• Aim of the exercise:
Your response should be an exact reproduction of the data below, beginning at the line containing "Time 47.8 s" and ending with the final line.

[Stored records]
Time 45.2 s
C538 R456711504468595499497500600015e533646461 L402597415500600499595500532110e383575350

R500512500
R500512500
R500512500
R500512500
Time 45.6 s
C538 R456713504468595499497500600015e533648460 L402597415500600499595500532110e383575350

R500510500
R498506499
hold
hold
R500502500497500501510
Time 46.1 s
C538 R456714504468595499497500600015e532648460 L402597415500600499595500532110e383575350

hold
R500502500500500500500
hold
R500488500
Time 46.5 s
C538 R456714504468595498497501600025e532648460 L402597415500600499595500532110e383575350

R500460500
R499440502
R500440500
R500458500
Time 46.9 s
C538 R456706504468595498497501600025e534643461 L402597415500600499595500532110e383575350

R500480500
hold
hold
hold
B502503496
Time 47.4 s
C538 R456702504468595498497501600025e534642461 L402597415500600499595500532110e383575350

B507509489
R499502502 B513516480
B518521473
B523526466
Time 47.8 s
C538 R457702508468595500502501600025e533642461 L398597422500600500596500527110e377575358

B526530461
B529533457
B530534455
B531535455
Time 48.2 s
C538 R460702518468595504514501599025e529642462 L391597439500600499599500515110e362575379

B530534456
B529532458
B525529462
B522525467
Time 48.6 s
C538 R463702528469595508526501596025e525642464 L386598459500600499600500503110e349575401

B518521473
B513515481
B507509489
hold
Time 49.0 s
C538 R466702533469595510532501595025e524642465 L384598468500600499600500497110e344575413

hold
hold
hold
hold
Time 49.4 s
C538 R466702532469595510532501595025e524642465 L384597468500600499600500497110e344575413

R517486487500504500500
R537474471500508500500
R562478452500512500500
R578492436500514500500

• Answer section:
Time 47.8 s
C538 R457702508468595500502501600025e533642461 L398597422500600500596500527110e377575358

B526530461
B529533457
B530534455
B531535455
Time 48.2 s
C538 R460702518468595504514501599025e529642462 L391597439500600499599500515110e362575379

B530534456
B529532458
B525529462
B522525467
Time 48.6 s
C538 R463702528469595508526501596025e525642464 L386598459500600499600500503110e349575401

B518521473
B513515481
B507509489
hold
Time 49.0 s
C538 R466702533469595510532501595025e524642465 L384598468500600499600500497110e344575413

hold
hold
hold
hold
Time 49.4 s
C538 R466702532469595510532501595025e524642465 L384597468500600499600500497110e344575413

R517486487500504500500
R537474471500508500500
R562478452500512500500
R578492436500514500500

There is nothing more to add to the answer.